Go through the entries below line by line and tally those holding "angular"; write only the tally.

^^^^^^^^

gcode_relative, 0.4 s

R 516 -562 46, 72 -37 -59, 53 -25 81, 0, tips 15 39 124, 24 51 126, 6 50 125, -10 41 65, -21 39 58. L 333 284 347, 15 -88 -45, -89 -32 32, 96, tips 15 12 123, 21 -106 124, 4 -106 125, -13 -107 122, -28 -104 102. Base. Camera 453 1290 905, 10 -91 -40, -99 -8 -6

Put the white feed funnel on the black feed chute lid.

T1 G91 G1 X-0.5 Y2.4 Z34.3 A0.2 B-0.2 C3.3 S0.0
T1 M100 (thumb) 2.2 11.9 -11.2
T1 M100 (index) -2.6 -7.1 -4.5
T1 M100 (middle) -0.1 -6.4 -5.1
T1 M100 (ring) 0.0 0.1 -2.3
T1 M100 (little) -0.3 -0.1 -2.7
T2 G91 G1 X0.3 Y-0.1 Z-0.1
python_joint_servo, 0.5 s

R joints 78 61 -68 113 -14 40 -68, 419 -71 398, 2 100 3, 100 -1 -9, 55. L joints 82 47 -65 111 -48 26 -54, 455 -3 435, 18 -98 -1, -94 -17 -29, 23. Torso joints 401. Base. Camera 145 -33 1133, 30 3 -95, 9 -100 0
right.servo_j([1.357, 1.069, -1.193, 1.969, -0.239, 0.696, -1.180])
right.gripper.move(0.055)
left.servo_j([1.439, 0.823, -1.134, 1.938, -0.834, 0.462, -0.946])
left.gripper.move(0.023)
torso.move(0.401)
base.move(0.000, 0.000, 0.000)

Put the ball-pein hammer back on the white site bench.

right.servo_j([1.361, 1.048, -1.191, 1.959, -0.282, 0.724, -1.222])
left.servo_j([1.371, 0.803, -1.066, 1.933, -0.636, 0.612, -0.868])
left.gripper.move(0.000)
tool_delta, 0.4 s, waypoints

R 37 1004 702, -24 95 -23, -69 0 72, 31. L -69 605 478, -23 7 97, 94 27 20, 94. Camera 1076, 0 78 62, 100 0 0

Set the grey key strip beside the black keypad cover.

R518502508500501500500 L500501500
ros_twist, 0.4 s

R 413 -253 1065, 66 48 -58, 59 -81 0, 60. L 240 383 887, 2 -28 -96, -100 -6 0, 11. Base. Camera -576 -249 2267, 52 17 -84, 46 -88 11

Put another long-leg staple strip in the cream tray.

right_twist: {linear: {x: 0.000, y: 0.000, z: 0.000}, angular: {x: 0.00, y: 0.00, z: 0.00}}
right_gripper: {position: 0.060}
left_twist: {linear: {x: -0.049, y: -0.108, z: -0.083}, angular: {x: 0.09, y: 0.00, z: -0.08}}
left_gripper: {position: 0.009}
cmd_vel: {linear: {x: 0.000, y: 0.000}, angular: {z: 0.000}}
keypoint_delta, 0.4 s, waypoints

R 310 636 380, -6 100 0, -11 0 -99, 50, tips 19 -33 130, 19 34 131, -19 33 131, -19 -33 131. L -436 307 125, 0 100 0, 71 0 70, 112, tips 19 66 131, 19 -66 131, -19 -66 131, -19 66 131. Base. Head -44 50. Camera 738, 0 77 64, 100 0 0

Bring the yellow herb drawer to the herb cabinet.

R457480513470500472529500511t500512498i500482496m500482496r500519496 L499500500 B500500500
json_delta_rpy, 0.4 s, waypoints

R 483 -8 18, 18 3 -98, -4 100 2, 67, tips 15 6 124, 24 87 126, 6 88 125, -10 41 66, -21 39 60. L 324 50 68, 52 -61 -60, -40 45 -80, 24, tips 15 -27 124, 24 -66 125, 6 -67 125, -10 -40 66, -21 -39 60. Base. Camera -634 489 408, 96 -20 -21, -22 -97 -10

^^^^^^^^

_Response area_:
3